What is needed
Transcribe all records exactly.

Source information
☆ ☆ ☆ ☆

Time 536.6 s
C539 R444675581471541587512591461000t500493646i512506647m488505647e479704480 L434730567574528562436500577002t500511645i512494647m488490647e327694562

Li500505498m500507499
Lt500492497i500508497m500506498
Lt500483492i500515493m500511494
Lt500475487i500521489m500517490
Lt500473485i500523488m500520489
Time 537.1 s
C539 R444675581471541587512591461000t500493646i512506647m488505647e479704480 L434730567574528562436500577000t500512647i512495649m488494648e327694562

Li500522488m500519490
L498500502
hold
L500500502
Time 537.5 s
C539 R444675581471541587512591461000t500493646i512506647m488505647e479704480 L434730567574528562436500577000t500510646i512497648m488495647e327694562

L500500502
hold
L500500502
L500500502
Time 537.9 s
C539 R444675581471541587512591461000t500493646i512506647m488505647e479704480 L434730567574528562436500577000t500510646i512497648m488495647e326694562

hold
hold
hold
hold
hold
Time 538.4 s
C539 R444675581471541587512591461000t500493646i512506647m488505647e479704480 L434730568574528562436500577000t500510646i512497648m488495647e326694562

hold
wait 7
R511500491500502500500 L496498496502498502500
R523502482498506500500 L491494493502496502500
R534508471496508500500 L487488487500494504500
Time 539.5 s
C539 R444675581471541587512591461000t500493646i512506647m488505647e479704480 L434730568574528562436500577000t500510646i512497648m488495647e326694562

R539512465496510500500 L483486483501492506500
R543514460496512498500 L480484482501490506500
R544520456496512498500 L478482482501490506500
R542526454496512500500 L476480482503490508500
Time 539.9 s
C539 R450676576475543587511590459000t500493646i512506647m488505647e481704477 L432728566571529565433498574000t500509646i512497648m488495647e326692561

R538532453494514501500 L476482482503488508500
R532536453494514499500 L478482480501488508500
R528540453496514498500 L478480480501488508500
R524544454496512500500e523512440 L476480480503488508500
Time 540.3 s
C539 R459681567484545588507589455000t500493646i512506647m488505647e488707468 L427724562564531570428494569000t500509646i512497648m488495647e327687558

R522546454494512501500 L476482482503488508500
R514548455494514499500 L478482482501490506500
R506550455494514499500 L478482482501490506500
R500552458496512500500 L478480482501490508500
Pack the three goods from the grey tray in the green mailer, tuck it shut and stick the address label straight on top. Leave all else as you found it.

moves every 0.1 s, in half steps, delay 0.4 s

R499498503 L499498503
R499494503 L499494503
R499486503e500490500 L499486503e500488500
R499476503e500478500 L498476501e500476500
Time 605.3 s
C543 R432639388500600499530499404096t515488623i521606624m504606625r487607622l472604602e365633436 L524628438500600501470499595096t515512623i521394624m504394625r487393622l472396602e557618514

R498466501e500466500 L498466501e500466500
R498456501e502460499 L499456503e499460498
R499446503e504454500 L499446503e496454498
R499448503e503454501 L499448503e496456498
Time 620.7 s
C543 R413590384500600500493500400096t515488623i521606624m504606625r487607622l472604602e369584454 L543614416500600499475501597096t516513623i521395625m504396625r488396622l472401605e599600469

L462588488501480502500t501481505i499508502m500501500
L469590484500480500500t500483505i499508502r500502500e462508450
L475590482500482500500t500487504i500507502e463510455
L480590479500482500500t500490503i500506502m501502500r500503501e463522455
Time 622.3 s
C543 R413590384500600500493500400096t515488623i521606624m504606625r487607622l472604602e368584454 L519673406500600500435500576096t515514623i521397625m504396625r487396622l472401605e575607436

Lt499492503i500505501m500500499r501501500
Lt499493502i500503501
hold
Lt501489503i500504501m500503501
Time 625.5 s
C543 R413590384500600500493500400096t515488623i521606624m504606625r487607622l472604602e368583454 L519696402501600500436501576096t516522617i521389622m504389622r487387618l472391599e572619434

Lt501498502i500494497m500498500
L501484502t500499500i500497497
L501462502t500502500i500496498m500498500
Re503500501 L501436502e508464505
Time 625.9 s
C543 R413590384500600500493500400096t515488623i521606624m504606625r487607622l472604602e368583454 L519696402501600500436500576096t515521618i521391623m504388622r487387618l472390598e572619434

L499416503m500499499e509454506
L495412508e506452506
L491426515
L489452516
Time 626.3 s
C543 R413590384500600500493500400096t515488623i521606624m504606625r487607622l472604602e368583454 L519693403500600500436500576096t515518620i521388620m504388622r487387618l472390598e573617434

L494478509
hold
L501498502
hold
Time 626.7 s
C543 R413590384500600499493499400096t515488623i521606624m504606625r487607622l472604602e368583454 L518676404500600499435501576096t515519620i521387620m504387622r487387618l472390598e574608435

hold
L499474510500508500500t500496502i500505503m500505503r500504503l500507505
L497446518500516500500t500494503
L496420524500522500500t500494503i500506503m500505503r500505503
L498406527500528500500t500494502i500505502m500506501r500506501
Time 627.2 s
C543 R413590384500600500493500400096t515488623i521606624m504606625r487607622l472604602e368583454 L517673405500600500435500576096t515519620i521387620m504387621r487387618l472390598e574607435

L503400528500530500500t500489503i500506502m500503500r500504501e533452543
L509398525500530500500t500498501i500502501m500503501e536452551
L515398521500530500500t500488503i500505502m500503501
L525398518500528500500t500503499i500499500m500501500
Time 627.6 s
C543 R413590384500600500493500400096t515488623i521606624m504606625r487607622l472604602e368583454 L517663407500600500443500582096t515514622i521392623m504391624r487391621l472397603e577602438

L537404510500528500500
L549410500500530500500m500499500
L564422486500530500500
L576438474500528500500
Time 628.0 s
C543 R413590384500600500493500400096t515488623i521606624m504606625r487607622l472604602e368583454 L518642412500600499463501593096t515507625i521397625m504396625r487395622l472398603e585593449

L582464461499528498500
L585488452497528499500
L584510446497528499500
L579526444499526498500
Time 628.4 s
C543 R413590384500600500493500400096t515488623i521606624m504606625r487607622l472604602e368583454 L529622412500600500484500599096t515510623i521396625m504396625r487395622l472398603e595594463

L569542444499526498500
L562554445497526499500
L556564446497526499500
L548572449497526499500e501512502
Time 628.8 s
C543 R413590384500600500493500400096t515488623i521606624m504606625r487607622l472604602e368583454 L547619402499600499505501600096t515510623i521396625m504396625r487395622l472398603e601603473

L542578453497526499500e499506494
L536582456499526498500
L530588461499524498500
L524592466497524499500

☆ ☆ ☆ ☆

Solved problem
Time 536.6 s
C539 R444675581471541587512591461000t500493646i512506647m488505647e479704480 L434730567574528562436500577002t500511645i512494647m488490647e327694562

Li500505498m500507499
Lt500492497i500508497m500506498
Lt500483492i500515493m500511494
Lt500475487i500521489m500517490
Lt500473485i500523488m500520489
Time 537.1 s
C539 R444675581471541587512591461000t500493646i512506647m488505647e479704480 L434730567574528562436500577000t500512647i512495649m488494648e327694562

Li500522488m500519490
L498500502
hold
L500500502
Time 537.5 s
C539 R444675581471541587512591461000t500493646i512506647m488505647e479704480 L434730567574528562436500577000t500510646i512497648m488495647e327694562

L500500502
hold
L500500502
L500500502
Time 537.9 s
C539 R444675581471541587512591461000t500493646i512506647m488505647e479704480 L434730567574528562436500577000t500510646i512497648m488495647e326694562

hold
hold
hold
hold
hold
Time 538.4 s
C539 R444675581471541587512591461000t500493646i512506647m488505647e479704480 L434730568574528562436500577000t500510646i512497648m488495647e326694562

hold
wait 7
R511500491500502500500 L496498496502498502500
R523502482498506500500 L491494493502496502500
R534508471496508500500 L487488487500494504500
Time 539.5 s
C539 R444675581471541587512591461000t500493646i512506647m488505647e479704480 L434730568574528562436500577000t500510646i512497648m488495647e326694562

R539512465496510500500 L483486483501492506500
R543514460496512498500 L480484482501490506500
R544520456496512498500 L478482482501490506500
R542526454496512500500 L476480482503490508500
Time 539.9 s
C539 R450676576475543587511590459000t500493646i512506647m488505647e481704477 L432728566571529565433498574000t500509646i512497648m488495647e326692561

R538532453494514501500 L476482482503488508500
R532536453494514499500 L478482480501488508500
R528540453496514498500 L478480480501488508500
R524544454496512500500e523512440 L476480480503488508500
Time 540.3 s
C539 R459681567484545588507589455000t500493646i512506647m488505647e488707468 L427724562564531570428494569000t500509646i512497648m488495647e327687558

R522546454494512501500 L476482482503488508500
R514548455494514499500 L478482482501490506500
R506550455494514499500 L478482482501490506500
R500552458496512500500 L478480482501490508500
Pack the three goods from the grey tray in the green mailer, tuck it shut and stick the address label straight on top. Leave all else as you found it.

moves every 0.1 s, in half steps, delay 0.4 s

R499498503 L499498503
R499494503 L499494503
R499486503e500490500 L499486503e500488500
R499476503e500478500 L498476501e500476500
Time 605.3 s
C543 R432639388500600499530499404096t515488623i521606624m504606625r487607622l472604602e365633436 L524628438500600501470499595096t515512623i521394624m504394625r487393622l472396602e557618514

R498466501e500466500 L498466501e500466500
R498456501e502460499 L499456503e499460498
R499446503e504454500 L499446503e496454498
R499448503e503454501 L499448503e496456498
Time 620.7 s
C543 R413590384500600500493500400096t515488623i521606624m504606625r487607622l472604602e369584454 L543614416500600499475501597096t516513623i521395625m504396625r488396622l472401605e599600469

L462588488501480502500t501481505i499508502m500501500
L469590484500480500500t500483505i499508502r500502500e462508450
L475590482500482500500t500487504i500507502e463510455
L480590479500482500500t500490503i500506502m501502500r500503501e463522455
Time 622.3 s
C543 R413590384500600500493500400096t515488623i521606624m504606625r487607622l472604602e368584454 L519673406500600500435500576096t515514623i521397625m504396625r487396622l472401605e575607436

Lt499492503i500505501m500500499r501501500
Lt499493502i500503501
hold
Lt501489503i500504501m500503501
Time 625.5 s
C543 R413590384500600500493500400096t515488623i521606624m504606625r487607622l472604602e368583454 L519696402501600500436501576096t516522617i521389622m504389622r487387618l472391599e572619434

Lt501498502i500494497m500498500
L501484502t500499500i500497497
L501462502t500502500i500496498m500498500
Re503500501 L501436502e508464505
Time 625.9 s
C543 R413590384500600500493500400096t515488623i521606624m504606625r487607622l472604602e368583454 L519696402501600500436500576096t515521618i521391623m504388622r487387618l472390598e572619434

L499416503m500499499e509454506
L495412508e506452506
L491426515
L489452516
Time 626.3 s
C543 R413590384500600500493500400096t515488623i521606624m504606625r487607622l472604602e368583454 L519693403500600500436500576096t515518620i521388620m504388622r487387618l472390598e573617434

L494478509
hold
L501498502
hold
Time 626.7 s
C543 R413590384500600499493499400096t515488623i521606624m504606625r487607622l472604602e368583454 L518676404500600499435501576096t515519620i521387620m504387622r487387618l472390598e574608435

hold
L499474510500508500500t500496502i500505503m500505503r500504503l500507505
L497446518500516500500t500494503
L496420524500522500500t500494503i500506503m500505503r500505503
L498406527500528500500t500494502i500505502m500506501r500506501
Time 627.2 s
C543 R413590384500600500493500400096t515488623i521606624m504606625r487607622l472604602e368583454 L517673405500600500435500576096t515519620i521387620m504387621r487387618l472390598e574607435

L503400528500530500500t500489503i500506502m500503500r500504501e533452543
L509398525500530500500t500498501i500502501m500503501e536452551
L515398521500530500500t500488503i500505502m500503501
L525398518500528500500t500503499i500499500m500501500
Time 627.6 s
C543 R413590384500600500493500400096t515488623i521606624m504606625r487607622l472604602e368583454 L517663407500600500443500582096t515514622i521392623m504391624r487391621l472397603e577602438

L537404510500528500500
L549410500500530500500m500499500
L564422486500530500500
L576438474500528500500
Time 628.0 s
C543 R413590384500600500493500400096t515488623i521606624m504606625r487607622l472604602e368583454 L518642412500600499463501593096t515507625i521397625m504396625r487395622l472398603e585593449

L582464461499528498500
L585488452497528499500
L584510446497528499500
L579526444499526498500
Time 628.4 s
C543 R413590384500600500493500400096t515488623i521606624m504606625r487607622l472604602e368583454 L529622412500600500484500599096t515510623i521396625m504396625r487395622l472398603e595594463

L569542444499526498500
L562554445497526499500
L556564446497526499500
L548572449497526499500e501512502
Time 628.8 s
C543 R413590384500600500493500400096t515488623i521606624m504606625r487607622l472604602e368583454 L547619402499600499505501600096t515510623i521396625m504396625r487395622l472398603e601603473

L542578453497526499500e499506494
L536582456499526498500
L530588461499524498500
L524592466497524499500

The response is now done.